Wait a sec. Didn't Moran call the passage of Marshall-Newman "one of the darker days in my 13 years of service in the legislature." Didn't he say, I don't believe anyone should be discriminated against[,]"
And shouldn't gay people have the same exact rights -- including the right to marry the person they love -- as heterosexual people? And isn't the denial of that right a form of discrimination, even if it replaced by a measure like civil unions? Yes and yes.
Perhaps realizing his untenable position, Brian quickly fell back on a talking point he introduced at the Annandale debate, namely, it is premature to have a discussion about these issues:
MORAN: I believe in equality. We can’t even have a discussion in Virginia right now regarding civil unions or contracts between same sex individuals. I think they should have contracts to allow them hospital visitation, domestic partner benefits, insurance. There’s a whole number of rights we can provide…Not have a discussion? That left me utterly confused. This is exactly the time to talk about it.
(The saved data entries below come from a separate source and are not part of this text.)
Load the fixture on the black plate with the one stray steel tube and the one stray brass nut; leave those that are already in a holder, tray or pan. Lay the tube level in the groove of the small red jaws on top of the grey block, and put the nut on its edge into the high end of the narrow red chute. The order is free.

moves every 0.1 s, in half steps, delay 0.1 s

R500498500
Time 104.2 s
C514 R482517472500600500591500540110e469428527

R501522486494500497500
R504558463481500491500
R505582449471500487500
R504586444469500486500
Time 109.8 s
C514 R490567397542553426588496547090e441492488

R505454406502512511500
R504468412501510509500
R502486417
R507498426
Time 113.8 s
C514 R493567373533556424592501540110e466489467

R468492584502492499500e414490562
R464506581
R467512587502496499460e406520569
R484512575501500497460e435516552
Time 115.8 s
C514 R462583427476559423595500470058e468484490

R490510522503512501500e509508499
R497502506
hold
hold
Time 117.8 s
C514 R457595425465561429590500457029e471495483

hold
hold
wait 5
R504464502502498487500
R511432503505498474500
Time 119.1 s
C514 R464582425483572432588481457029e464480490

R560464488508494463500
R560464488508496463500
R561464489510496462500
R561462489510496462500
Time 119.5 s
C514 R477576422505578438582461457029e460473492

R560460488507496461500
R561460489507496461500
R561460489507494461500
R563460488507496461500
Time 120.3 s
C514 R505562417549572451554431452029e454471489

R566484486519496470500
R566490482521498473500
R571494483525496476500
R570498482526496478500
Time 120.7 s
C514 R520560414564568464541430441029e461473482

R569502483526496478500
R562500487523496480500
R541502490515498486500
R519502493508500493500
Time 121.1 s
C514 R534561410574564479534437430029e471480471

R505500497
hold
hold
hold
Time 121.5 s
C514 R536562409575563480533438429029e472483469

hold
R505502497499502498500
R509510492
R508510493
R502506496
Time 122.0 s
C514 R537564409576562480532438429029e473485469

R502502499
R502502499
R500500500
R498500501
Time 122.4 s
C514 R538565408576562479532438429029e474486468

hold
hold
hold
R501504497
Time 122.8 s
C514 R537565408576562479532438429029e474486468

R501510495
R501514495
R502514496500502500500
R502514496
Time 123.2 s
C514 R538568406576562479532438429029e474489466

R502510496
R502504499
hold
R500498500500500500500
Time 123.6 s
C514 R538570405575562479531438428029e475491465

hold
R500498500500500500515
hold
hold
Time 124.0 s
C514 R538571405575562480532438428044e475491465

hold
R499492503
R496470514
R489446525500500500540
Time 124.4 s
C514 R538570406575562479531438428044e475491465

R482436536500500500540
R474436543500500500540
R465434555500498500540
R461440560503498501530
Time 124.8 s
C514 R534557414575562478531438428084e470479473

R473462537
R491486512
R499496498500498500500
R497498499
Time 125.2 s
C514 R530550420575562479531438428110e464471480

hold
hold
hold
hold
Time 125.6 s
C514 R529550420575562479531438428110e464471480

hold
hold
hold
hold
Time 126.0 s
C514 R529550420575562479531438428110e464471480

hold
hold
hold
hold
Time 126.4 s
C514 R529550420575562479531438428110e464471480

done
PLOTKIN: And as long as the Marshall-Newman amendment is in, you can’t have that conversation?
MORAN: You can’t even have that conversation, Mark.
PLOTKIN: So what would you do as Governor?
MORAN: I would work to repeal it so we can have that conversation
PLOTKIN: How do you repeal a Constitutional amendment?
MORAN: You use the bully pulpit to gain support in the legislature.
Even though I think Brian Moran's pledge to repeal the Marshall-Newman Amendment is unrealistic, I praised his position and his willingness to discuss the subject precisely because these issues need to be discussed. Changing the votes on this issue in the General Assembly is not simply a matter of electing more Democrats; it is a matter of our leaders showing a willingness to discuss the subject and educate people about it. As I have said about this in the past:
Moran is ... right that if Virginia is to make progress on this critical issue, the next Governor needs to be willing to make it a priority to at least discuss it and begin the process of gathering public support behind the repeal of the Amendment. Moran’s admonition to McAuliffe that it won’t happen if you say “you don’t have the time,” even if that slightly distorts what McAuliffe actually said, is absolutely correct.
I'm not going to call on Moran to explain his position. And this is in no way meant to diminish the support he has shown to the GBLT community over the years. That community supports him, and it's not my place to question that. And the crazy thing is, my sense is that in his heart, citizen Moran thinks marriage ought to be available to all equally, even if Candidate Moran won't say it.
“Equality is a fundamental value that makes us Democrats,” Moran said in response to an endorsement from a gay rights interest group recently. “I’m proud that the Virginia Partisans recognizes my career-long fight to break down barriers and ensure equality. Virginians know where I will stand on this issue because they know where I have stood. Leadership isn’t easy.”